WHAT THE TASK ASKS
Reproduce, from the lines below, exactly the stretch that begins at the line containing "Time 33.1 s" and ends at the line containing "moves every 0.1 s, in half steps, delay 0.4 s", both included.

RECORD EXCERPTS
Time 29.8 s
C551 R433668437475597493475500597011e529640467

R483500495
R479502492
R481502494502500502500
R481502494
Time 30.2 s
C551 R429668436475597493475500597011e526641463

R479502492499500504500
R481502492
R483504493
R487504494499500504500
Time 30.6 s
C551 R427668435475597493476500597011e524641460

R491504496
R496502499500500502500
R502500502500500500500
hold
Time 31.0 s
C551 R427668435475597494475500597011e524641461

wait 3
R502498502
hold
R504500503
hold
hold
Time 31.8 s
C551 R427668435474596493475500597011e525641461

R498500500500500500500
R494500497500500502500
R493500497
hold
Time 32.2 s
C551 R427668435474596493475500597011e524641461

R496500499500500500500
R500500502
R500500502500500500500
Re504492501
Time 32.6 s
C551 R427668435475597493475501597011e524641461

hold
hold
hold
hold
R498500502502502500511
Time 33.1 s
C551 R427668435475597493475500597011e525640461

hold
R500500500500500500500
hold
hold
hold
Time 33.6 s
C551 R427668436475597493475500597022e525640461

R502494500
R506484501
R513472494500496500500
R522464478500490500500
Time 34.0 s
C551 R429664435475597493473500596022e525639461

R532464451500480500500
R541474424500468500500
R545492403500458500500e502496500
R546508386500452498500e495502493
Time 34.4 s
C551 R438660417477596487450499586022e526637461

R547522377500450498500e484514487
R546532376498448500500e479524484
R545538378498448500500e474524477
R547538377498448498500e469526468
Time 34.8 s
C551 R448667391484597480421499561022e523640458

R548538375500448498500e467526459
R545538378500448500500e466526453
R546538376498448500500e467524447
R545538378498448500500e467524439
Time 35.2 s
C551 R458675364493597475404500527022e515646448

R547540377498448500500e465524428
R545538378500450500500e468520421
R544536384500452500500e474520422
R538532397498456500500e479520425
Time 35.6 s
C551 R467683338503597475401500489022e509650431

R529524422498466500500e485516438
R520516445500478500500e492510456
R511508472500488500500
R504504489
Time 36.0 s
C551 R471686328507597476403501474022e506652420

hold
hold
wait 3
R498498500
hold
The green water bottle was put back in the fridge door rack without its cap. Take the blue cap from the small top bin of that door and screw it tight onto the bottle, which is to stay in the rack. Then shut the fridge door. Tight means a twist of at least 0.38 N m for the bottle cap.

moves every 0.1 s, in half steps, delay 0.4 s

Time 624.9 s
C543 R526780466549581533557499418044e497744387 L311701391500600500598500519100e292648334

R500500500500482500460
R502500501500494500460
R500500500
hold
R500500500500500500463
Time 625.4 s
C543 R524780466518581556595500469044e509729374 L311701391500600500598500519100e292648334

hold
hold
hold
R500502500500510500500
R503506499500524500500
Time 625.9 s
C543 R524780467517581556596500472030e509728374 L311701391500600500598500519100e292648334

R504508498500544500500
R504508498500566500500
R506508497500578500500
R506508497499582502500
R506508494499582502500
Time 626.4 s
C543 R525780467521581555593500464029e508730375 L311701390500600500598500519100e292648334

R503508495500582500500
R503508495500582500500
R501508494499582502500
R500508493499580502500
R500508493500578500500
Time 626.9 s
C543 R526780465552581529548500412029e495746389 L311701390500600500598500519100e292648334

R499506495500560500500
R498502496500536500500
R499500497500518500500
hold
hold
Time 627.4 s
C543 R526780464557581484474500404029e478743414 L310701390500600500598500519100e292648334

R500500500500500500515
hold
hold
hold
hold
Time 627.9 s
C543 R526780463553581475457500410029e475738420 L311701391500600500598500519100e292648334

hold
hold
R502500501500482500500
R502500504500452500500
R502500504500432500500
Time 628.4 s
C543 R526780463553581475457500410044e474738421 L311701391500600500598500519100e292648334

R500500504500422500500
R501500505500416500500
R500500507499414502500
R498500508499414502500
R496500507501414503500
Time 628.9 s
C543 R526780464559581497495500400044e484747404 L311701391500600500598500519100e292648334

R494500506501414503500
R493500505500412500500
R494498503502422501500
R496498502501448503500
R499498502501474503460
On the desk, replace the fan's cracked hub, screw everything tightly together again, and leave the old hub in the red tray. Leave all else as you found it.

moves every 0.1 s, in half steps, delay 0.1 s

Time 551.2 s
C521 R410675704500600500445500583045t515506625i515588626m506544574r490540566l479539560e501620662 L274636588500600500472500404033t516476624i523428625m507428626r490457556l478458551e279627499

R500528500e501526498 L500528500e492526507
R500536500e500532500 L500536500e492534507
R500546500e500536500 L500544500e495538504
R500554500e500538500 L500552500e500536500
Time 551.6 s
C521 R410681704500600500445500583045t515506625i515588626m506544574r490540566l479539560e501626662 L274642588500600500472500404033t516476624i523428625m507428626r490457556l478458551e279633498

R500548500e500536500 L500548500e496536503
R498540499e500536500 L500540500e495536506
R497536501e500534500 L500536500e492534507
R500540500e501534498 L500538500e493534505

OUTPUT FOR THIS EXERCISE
Time 33.1 s
C551 R427668435475597493475500597011e525640461

hold
R500500500500500500500
hold
hold
hold
Time 33.6 s
C551 R427668436475597493475500597022e525640461

R502494500
R506484501
R513472494500496500500
R522464478500490500500
Time 34.0 s
C551 R429664435475597493473500596022e525639461

R532464451500480500500
R541474424500468500500
R545492403500458500500e502496500
R546508386500452498500e495502493
Time 34.4 s
C551 R438660417477596487450499586022e526637461

R547522377500450498500e484514487
R546532376498448500500e479524484
R545538378498448500500e474524477
R547538377498448498500e469526468
Time 34.8 s
C551 R448667391484597480421499561022e523640458

R548538375500448498500e467526459
R545538378500448500500e466526453
R546538376498448500500e467524447
R545538378498448500500e467524439
Time 35.2 s
C551 R458675364493597475404500527022e515646448

R547540377498448500500e465524428
R545538378500450500500e468520421
R544536384500452500500e474520422
R538532397498456500500e479520425
Time 35.6 s
C551 R467683338503597475401500489022e509650431

R529524422498466500500e485516438
R520516445500478500500e492510456
R511508472500488500500
R504504489
Time 36.0 s
C551 R471686328507597476403501474022e506652420

hold
hold
wait 3
R498498500
hold
The green water bottle was put back in the fridge door rack without its cap. Take the blue cap from the small top bin of that door and screw it tight onto the bottle, which is to stay in the rack. Then shut the fridge door. Tight means a twist of at least 0.38 N m for the bottle cap.

moves every 0.1 s, in half steps, delay 0.4 s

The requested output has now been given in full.